Archive or deduplication + integrated compression

K4M1L · Jul 31, 2022

I am using truenas as backup server for some websites. And recently question came to mind. What is more space efficient? Compressing website (wordpress) to the zip archive or copying it as files (thousands of little text files + even more images) and run deduplication and compression on Truenas. Bare in mind there is hundreds of websites some using same plugins and core. They are not stored under same user and they are in separated datasets under parent dataset. Currently I am storing zip files but I am wondering If there is not better way.
Idk if it's neccessary to disclose the hardware but it runs dual socket 8 cores + 48GB ram per core.

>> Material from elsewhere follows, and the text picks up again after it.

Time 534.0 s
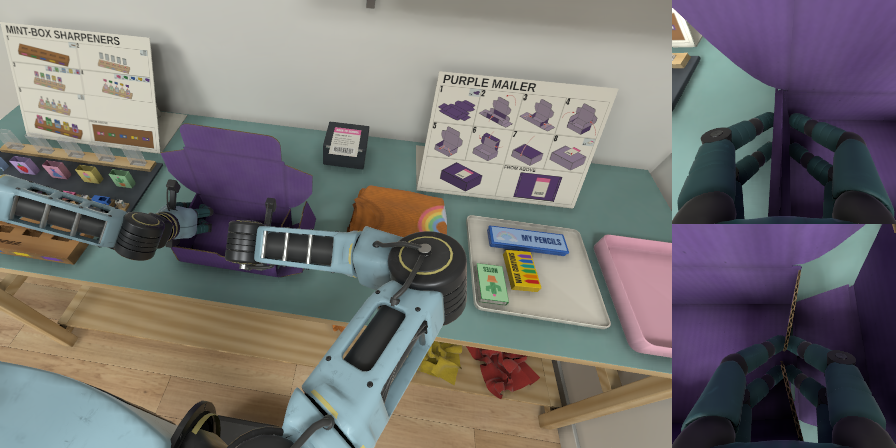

winnielinnie · Jul 31, 2022

Using inline compression (LZ4, ZSTD) is the most "streamline" way to do it, and you'll always have access to the individual files without the need to decompress a giant archive file. The larger the recordsize policy on the dataset (i.e, 1 MiB records), the more efficient inline compression can work.

However, if this is the occasional backup/archive, then containing the thousands of files into single archive files means less filesystem overhead.

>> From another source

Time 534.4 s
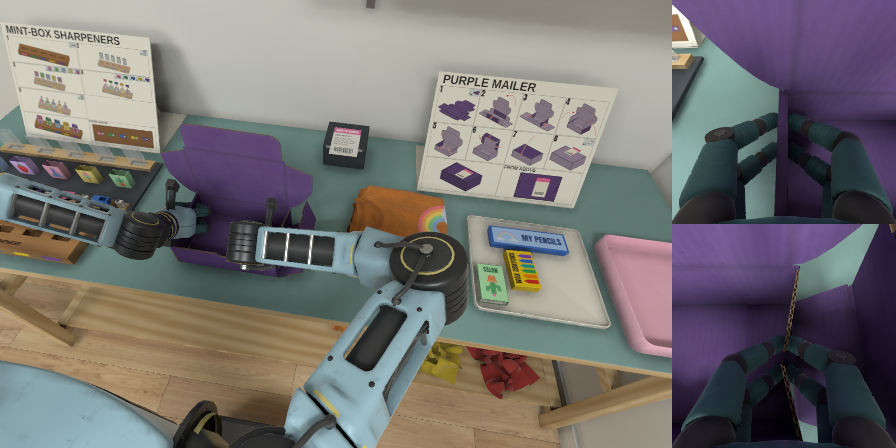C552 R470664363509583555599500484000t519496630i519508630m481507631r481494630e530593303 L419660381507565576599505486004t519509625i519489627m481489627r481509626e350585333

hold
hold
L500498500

Either way, deduplication might not be worth it and introduce more issues down the line. It also requires more RAM for the deup tables.

For write-once, read-many (or rarely) "archives", using a high-compression ZSTD level + 1 MiB recordsize is probably the best combination.

K4M1L · Jul 31, 2022

It's daily or weekly backup and file size is in kb at most (pictures are bigger). I have set 1MiB record size already. It's almost never read. So inline compression is more space efficient then normal zip? Or is it only convenience?

morganL · Jul 31, 2022

K4M1L said:
It's daily or weekly backup and file size is in kb at most (pictures are bigger). I have set 1MiB record size already. It's almost never read. So inline compression is more space efficient then normal zip? Or is it only convenience?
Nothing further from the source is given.